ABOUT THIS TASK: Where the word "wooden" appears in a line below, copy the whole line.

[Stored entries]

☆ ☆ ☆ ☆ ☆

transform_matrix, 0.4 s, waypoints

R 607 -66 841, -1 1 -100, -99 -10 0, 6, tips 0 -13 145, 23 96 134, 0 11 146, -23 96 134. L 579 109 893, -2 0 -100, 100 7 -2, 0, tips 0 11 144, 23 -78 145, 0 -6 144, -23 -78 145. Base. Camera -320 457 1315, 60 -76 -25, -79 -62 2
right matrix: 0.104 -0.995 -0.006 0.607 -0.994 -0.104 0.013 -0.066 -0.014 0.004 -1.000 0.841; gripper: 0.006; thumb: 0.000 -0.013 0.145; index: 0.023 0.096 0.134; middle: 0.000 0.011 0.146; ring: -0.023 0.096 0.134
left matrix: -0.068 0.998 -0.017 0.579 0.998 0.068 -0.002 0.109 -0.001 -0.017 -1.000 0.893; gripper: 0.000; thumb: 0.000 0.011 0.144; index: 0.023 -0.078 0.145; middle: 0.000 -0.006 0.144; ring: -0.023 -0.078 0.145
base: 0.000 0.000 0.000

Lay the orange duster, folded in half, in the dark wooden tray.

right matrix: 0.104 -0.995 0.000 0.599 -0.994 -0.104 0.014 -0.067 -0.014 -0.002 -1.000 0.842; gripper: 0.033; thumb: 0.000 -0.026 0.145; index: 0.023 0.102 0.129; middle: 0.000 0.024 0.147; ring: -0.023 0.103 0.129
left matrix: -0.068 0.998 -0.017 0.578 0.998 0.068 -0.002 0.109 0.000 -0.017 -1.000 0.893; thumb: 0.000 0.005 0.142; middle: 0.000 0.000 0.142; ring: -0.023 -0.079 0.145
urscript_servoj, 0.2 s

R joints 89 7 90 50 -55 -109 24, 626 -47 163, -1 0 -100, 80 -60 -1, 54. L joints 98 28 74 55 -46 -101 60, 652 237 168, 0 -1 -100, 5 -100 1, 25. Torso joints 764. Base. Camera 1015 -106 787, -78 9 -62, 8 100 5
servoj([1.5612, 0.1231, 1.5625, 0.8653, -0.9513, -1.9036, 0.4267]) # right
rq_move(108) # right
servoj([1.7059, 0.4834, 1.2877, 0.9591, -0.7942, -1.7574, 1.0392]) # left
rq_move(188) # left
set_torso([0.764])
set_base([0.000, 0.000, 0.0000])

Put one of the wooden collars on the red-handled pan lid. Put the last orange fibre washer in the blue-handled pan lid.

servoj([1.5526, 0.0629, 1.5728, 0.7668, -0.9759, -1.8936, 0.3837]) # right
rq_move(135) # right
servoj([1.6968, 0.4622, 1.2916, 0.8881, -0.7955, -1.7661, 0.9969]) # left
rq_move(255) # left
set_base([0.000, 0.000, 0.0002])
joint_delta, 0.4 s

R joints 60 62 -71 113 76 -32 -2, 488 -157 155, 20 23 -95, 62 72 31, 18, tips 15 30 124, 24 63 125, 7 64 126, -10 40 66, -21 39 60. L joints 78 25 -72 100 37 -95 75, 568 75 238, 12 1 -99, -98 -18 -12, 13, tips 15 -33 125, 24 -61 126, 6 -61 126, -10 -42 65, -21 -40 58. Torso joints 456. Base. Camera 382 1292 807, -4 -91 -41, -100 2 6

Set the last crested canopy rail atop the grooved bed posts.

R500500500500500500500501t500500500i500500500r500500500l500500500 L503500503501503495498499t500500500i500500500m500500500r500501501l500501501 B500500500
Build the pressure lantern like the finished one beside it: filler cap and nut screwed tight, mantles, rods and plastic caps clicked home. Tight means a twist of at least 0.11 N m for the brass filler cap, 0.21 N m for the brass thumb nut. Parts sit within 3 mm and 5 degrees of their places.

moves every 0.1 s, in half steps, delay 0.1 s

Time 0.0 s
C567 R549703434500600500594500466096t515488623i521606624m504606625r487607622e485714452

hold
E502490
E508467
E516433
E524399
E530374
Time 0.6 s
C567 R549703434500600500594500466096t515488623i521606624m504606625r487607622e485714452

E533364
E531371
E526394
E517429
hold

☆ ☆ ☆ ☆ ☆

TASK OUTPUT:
Lay the orange duster, folded in half, in the dark wooden tray.
Put one of the wooden collars on the red-handled pan lid. Put the last orange fibre washer in the blue-handled pan lid.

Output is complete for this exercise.